CommBank Refocuses Cash Flow Backed Business Lending Efforts

(25 May 2022 – Australia) Lenders must work harder to finance small businesses backed by cash flows as opposed to securing against property states CommBank Head of Business Banking, Mike Vacy-Lyle.

CBA is rapidly expanding its use of technology to extend credit based on small business owners’ working capital cycles, moving away from a traditional dominant reliance on businesses putting up the family home as collateral to secure business funding. Small business confidence remained high approaching the federal election however there was significant uncertainty over inflation, leading to expectations that confidence would soften in Q3 2022.
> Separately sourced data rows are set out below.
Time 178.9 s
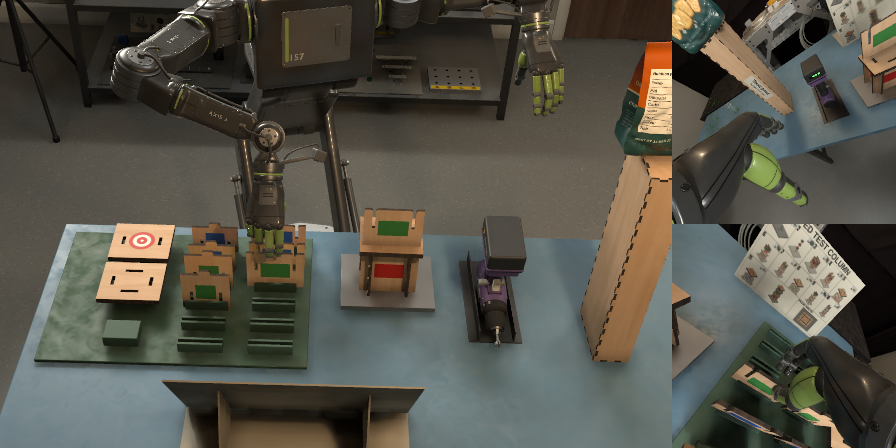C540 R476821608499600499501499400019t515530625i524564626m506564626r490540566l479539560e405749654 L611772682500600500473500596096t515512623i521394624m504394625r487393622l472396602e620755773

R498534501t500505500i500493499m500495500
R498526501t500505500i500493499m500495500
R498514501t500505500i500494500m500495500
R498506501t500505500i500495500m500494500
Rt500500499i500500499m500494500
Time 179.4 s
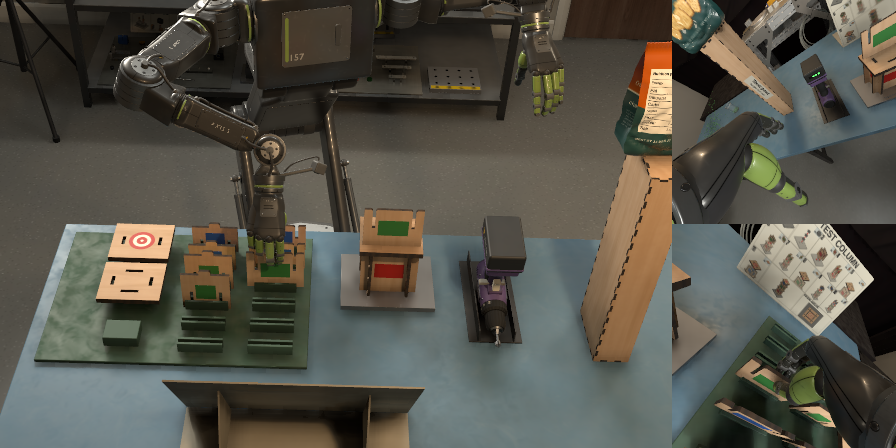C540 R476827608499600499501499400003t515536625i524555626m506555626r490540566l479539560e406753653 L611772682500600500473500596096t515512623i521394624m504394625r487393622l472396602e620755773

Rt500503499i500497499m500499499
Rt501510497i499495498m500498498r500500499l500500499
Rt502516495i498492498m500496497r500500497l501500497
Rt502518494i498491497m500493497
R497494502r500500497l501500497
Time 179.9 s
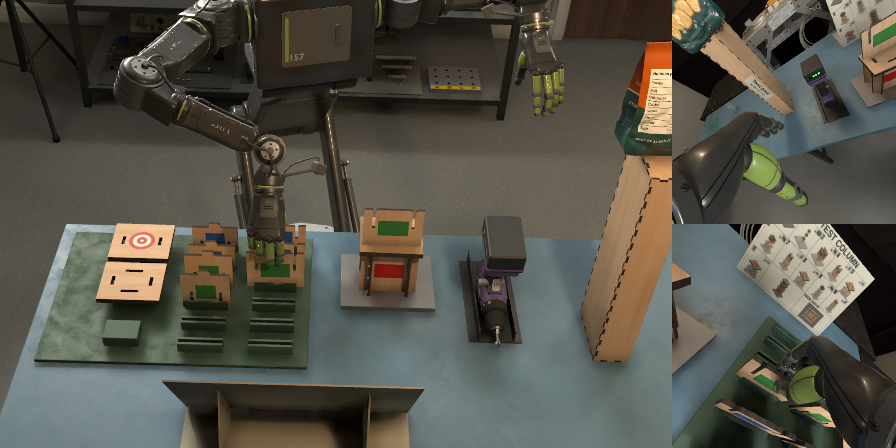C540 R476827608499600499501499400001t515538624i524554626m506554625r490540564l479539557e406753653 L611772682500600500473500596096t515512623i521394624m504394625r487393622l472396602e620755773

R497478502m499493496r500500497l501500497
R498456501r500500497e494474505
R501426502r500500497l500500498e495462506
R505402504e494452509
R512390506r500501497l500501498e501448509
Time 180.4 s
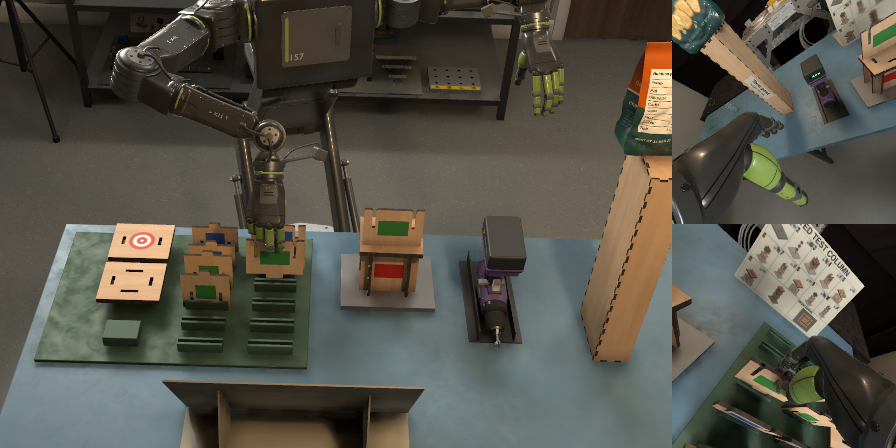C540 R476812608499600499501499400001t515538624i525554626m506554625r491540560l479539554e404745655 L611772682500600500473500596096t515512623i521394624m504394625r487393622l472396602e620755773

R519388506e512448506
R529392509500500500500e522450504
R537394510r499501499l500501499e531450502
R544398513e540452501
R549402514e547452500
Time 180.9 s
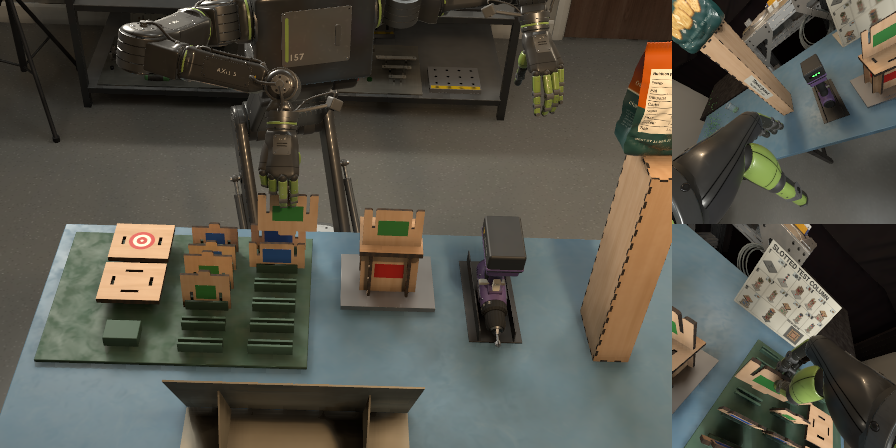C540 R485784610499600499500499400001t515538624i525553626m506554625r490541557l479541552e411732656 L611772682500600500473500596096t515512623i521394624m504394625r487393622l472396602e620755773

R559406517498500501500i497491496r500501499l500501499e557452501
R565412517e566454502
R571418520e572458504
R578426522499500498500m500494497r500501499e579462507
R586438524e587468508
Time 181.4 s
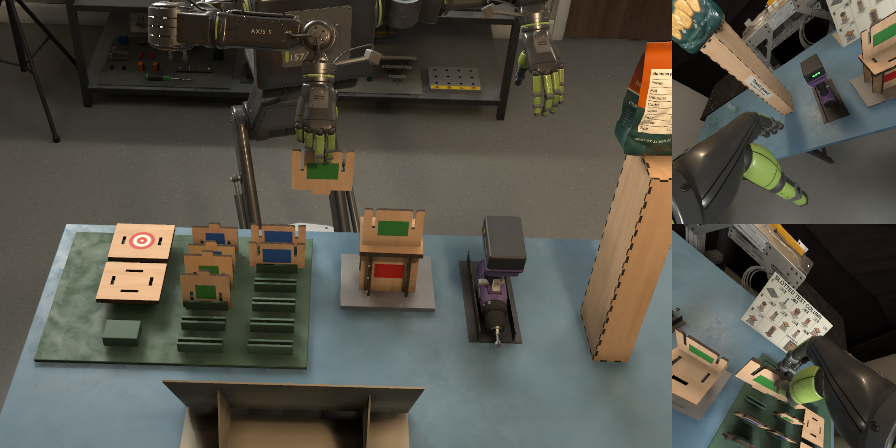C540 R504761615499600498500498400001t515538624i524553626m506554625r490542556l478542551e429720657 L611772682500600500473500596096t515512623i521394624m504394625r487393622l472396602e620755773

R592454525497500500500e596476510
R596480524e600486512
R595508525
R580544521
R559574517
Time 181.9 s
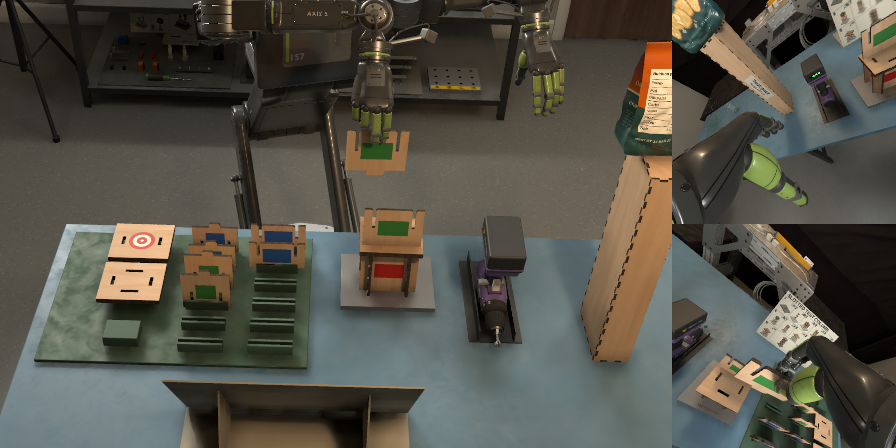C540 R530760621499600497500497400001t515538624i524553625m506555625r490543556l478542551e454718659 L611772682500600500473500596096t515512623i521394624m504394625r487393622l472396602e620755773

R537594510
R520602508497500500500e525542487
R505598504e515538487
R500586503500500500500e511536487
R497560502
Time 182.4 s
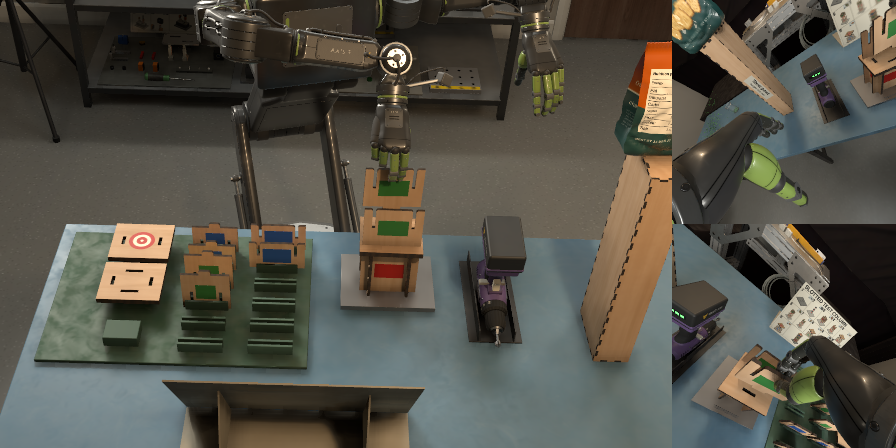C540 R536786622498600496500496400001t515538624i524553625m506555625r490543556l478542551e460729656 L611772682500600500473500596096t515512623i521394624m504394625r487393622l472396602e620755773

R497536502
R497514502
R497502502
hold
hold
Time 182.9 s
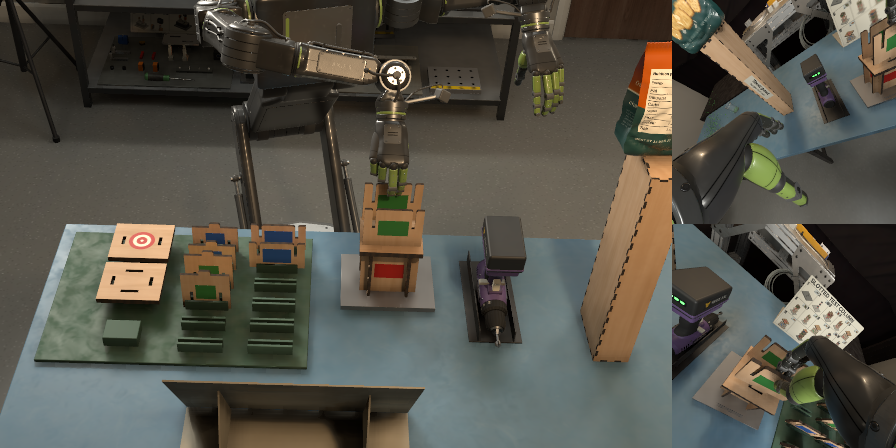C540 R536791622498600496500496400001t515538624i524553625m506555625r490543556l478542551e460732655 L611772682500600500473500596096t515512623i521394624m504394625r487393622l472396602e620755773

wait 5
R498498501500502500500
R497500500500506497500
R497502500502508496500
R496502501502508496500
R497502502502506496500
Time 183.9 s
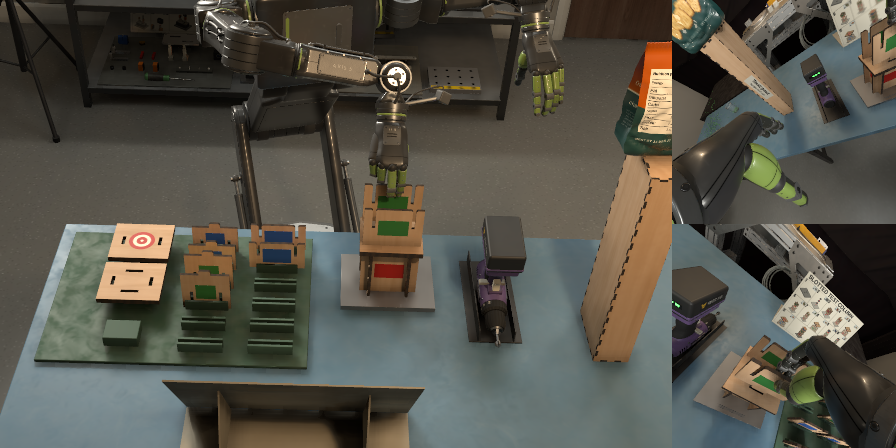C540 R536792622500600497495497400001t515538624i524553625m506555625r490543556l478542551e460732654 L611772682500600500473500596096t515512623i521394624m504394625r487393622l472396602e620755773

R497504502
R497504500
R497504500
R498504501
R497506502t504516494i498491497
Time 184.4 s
With up to 18 percent lending market share and over one fifth share of the transaction market, CBA is focused on lending more into those relationships throughout the next year. The bank is looking to sectors where it dominates in technology to grow in small business, with the expectation its new point of sale technology will help it acquire customers in the lucrative healthcare space.

“The lazy way of banking is to go and ask, ‘Do you have a property?’ then value it. Banking is when you say, ‘Tell me about your working capital cycle’, and you have really liquid collateral” Mr Vacy-Lyle commented.

“The issue now is trying to figure out where consumer demand for goods is and what is the ability for business to pass on cost increases. We’ve seen more than half have been able to pass costs on” Vacy-Lyle added.